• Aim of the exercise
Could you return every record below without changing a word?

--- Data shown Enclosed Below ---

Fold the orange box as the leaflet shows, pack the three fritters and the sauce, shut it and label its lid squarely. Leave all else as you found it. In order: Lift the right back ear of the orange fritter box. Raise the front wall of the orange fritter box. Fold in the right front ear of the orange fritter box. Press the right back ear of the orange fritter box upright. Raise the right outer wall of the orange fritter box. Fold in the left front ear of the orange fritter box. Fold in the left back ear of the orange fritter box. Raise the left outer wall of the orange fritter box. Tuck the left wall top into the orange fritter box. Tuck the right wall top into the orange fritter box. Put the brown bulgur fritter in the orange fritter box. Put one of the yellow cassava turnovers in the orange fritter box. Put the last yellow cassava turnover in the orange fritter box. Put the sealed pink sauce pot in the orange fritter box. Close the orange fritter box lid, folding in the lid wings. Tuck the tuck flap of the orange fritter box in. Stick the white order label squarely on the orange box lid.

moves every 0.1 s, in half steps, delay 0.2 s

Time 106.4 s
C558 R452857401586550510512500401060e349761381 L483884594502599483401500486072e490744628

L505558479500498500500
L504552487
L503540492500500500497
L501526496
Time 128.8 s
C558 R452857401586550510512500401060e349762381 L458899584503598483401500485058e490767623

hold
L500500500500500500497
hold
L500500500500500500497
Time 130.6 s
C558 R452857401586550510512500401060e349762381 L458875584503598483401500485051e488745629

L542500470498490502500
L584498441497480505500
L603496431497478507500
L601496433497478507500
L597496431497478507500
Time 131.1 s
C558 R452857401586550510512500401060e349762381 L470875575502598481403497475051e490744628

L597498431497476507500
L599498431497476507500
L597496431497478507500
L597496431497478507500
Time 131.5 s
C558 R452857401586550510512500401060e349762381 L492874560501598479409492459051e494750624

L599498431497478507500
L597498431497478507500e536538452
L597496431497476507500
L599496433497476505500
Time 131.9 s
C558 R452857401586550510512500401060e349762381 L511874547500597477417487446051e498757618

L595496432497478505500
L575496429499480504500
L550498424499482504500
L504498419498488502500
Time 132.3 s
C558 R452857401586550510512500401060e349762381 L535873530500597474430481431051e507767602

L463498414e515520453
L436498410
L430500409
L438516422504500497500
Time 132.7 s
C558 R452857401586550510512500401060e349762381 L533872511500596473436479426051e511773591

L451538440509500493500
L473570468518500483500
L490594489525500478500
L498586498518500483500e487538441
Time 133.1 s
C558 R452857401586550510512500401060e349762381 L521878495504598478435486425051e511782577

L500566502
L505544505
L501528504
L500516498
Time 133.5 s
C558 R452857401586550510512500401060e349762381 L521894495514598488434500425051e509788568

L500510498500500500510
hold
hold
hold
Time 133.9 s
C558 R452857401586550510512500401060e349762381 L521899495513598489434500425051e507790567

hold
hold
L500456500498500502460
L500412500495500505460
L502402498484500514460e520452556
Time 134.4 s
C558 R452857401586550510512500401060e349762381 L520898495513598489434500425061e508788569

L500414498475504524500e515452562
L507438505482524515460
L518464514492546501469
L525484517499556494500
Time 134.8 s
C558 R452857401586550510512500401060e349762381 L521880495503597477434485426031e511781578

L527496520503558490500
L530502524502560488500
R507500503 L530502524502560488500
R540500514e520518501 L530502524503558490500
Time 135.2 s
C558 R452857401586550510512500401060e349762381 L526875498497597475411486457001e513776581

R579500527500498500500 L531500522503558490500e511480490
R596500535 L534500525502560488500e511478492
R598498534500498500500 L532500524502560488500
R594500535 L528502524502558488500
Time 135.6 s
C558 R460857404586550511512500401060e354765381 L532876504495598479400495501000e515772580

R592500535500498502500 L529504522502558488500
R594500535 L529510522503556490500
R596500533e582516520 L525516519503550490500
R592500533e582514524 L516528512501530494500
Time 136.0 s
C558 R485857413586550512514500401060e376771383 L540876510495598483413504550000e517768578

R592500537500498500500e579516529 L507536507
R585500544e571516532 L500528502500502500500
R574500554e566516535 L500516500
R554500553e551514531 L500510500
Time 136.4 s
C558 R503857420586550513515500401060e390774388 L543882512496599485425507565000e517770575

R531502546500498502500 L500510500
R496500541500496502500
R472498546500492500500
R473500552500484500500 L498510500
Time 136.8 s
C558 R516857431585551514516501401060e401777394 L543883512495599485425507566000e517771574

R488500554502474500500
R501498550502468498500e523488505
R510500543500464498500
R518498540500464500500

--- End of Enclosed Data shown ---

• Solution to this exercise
Fold the orange box as the leaflet shows, pack the three fritters and the sauce, shut it and label its lid squarely. Leave all else as you found it. In order: Lift the right back ear of the orange fritter box. Raise the front wall of the orange fritter box. Fold in the right front ear of the orange fritter box. Press the right back ear of the orange fritter box upright. Raise the right outer wall of the orange fritter box. Fold in the left front ear of the orange fritter box. Fold in the left back ear of the orange fritter box. Raise the left outer wall of the orange fritter box. Tuck the left wall top into the orange fritter box. Tuck the right wall top into the orange fritter box. Put the brown bulgur fritter in the orange fritter box. Put one of the yellow cassava turnovers in the orange fritter box. Put the last yellow cassava turnover in the orange fritter box. Put the sealed pink sauce pot in the orange fritter box. Close the orange fritter box lid, folding in the lid wings. Tuck the tuck flap of the orange fritter box in. Stick the white order label squarely on the orange box lid.

moves every 0.1 s, in half steps, delay 0.2 s

Time 106.4 s
C558 R452857401586550510512500401060e349761381 L483884594502599483401500486072e490744628

L505558479500498500500
L504552487
L503540492500500500497
L501526496
Time 128.8 s
C558 R452857401586550510512500401060e349762381 L458899584503598483401500485058e490767623

hold
L500500500500500500497
hold
L500500500500500500497
Time 130.6 s
C558 R452857401586550510512500401060e349762381 L458875584503598483401500485051e488745629

L542500470498490502500
L584498441497480505500
L603496431497478507500
L601496433497478507500
L597496431497478507500
Time 131.1 s
C558 R452857401586550510512500401060e349762381 L470875575502598481403497475051e490744628

L597498431497476507500
L599498431497476507500
L597496431497478507500
L597496431497478507500
Time 131.5 s
C558 R452857401586550510512500401060e349762381 L492874560501598479409492459051e494750624

L599498431497478507500
L597498431497478507500e536538452
L597496431497476507500
L599496433497476505500
Time 131.9 s
C558 R452857401586550510512500401060e349762381 L511874547500597477417487446051e498757618

L595496432497478505500
L575496429499480504500
L550498424499482504500
L504498419498488502500
Time 132.3 s
C558 R452857401586550510512500401060e349762381 L535873530500597474430481431051e507767602

L463498414e515520453
L436498410
L430500409
L438516422504500497500
Time 132.7 s
C558 R452857401586550510512500401060e349762381 L533872511500596473436479426051e511773591

L451538440509500493500
L473570468518500483500
L490594489525500478500
L498586498518500483500e487538441
Time 133.1 s
C558 R452857401586550510512500401060e349762381 L521878495504598478435486425051e511782577

L500566502
L505544505
L501528504
L500516498
Time 133.5 s
C558 R452857401586550510512500401060e349762381 L521894495514598488434500425051e509788568

L500510498500500500510
hold
hold
hold
Time 133.9 s
C558 R452857401586550510512500401060e349762381 L521899495513598489434500425051e507790567

hold
hold
L500456500498500502460
L500412500495500505460
L502402498484500514460e520452556
Time 134.4 s
C558 R452857401586550510512500401060e349762381 L520898495513598489434500425061e508788569

L500414498475504524500e515452562
L507438505482524515460
L518464514492546501469
L525484517499556494500
Time 134.8 s
C558 R452857401586550510512500401060e349762381 L521880495503597477434485426031e511781578

L527496520503558490500
L530502524502560488500
R507500503 L530502524502560488500
R540500514e520518501 L530502524503558490500
Time 135.2 s
C558 R452857401586550510512500401060e349762381 L526875498497597475411486457001e513776581

R579500527500498500500 L531500522503558490500e511480490
R596500535 L534500525502560488500e511478492
R598498534500498500500 L532500524502560488500
R594500535 L528502524502558488500
Time 135.6 s
C558 R460857404586550511512500401060e354765381 L532876504495598479400495501000e515772580

R592500535500498502500 L529504522502558488500
R594500535 L529510522503556490500
R596500533e582516520 L525516519503550490500
R592500533e582514524 L516528512501530494500
Time 136.0 s
C558 R485857413586550512514500401060e376771383 L540876510495598483413504550000e517768578

R592500537500498500500e579516529 L507536507
R585500544e571516532 L500528502500502500500
R574500554e566516535 L500516500
R554500553e551514531 L500510500
Time 136.4 s
C558 R503857420586550513515500401060e390774388 L543882512496599485425507565000e517770575

R531502546500498502500 L500510500
R496500541500496502500
R472498546500492500500
R473500552500484500500 L498510500
Time 136.8 s
C558 R516857431585551514516501401060e401777394 L543883512495599485425507566000e517771574

R488500554502474500500
R501498550502468498500e523488505
R510500543500464498500
R518498540500464500500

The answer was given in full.